CAO Daily Editorial analysis for UPSC IAS 02-October, 2017
Current Affairs Only Daily Editorial Analysis for Competitive Exams
2nd October, 2107
Archives
For a knowledge economy (The Hindu)
Context
This article explains the issues and solution regarding education system in India
In news
India plans to pump in over Rs. 10,000 crore to build 20 world-class higher education institutions.
Knowledge
Knowledge is a familiarity, awareness, or understanding of someone or something, such as facts, information, descriptions, or skills, which is acquired through experience or education by perceiving, discovering, or learning.
Knowledge can refer to a theoretical or practical understanding of a subject.
Issues
- Today, knowledge-intensive and high-technology industries contribute the most to long-term growth.
- U.S. accounts for 33% of global output of knowledge-intensive services, China 10%, but India only 2%. In high-technology manufacturing, India barely exists.
Suggested solutions
- We need to provide more autonomy to public institutions in hiring and firing people.
- We need to create a conducive knowledge ecosystem.

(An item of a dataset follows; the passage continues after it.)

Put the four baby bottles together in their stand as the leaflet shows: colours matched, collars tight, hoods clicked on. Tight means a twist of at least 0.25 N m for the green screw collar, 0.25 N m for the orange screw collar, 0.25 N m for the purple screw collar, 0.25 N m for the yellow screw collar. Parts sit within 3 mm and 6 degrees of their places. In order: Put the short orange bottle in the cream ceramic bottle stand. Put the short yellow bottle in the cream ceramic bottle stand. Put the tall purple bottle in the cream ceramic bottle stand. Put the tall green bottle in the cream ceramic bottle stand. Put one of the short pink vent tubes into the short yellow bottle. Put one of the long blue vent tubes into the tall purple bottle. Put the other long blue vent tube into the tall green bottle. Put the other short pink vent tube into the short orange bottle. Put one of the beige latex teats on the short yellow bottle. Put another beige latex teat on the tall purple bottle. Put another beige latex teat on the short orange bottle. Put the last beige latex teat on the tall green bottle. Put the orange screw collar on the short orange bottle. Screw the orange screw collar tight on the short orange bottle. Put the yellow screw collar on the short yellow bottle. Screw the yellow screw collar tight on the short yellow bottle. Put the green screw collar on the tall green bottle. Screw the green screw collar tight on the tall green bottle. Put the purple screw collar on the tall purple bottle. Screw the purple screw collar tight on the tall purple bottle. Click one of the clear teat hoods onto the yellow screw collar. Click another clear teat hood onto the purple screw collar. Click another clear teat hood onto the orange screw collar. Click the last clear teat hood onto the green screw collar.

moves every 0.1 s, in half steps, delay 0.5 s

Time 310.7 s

- The creation of a knowledge ecosystem that allows for robust institutions that focus on information gathering, planning, research, teaching, credit supply, and ensuring that people are filled with hope rather than derision for the society in which they live will make a society wealthier.
How?
Institutions can generate an ecosystem for innovation in many ways
- By providing access to knowledge capital,
- An atmosphere of inquiry,
- An experimental environment where those ideas can be tested
We also need to ensure ease in movement of personnel between universities and industry.
Obstacles
Outdated service conditions in the government sector discriminate against people who make such lateral shifts.
Nobel Prize in Literature: Honouring the elusive ‘ideal’ (Livemint)
Context
This article explains the facts of Noble Prize in literature
Since 1901, the Nobel Prize in Literature (Swedish: Nobelpriset i litteratur) has been awarded annually to an author from any country who has, in the words of the will of Alfred Nobel, produced “in the field of literature the most outstanding work in an ideal direction”
What is “ideal direction”?
Just five countries have accounted for nearly half the literature prizes since 1901: France, the United States, Britain, Germany and Sweden.
What counts as literature?
- In 2015 and 2016, the award went to writers outside the conventional conception of “literature” as novels and poetry. Svetlana Alexievich’s books are artistic sociopolitical reportage, and Bob Dylan’s lyrics arguably have more power as song than on the page.
- If the academy is determined to be adventurous, it could find other forms of art to consider as literature.
- Graphic novels, for example, arguably have built up the moral weight and imaginative power to be considered literature that goes beyond entertainment.
- A Nobel prize for graphic novels “doesn’t seem unreasonable at all”, Gabriel Winslow-Yost, an editor at the New York Review of Books, told AP.
Criticism
From 1901 to 1912, the committee, headed by the conservative Carl David af Wirsén, weighed the literary quality of a work against its contribution towards humanity’s struggle ‘toward the ideal’. Tolstoy, Ibsen, Zola, and Mark Twain were rejected in favor of authors little read today.
Also, many believe Sweden’s historic antipathy towards Russia is the reason neither Tolstoy nor Anton Chekhov was awarded the prize. During World War I and its immediate aftermath, the committee adopted a policy of neutrality, favouring writers from non-combatant countries.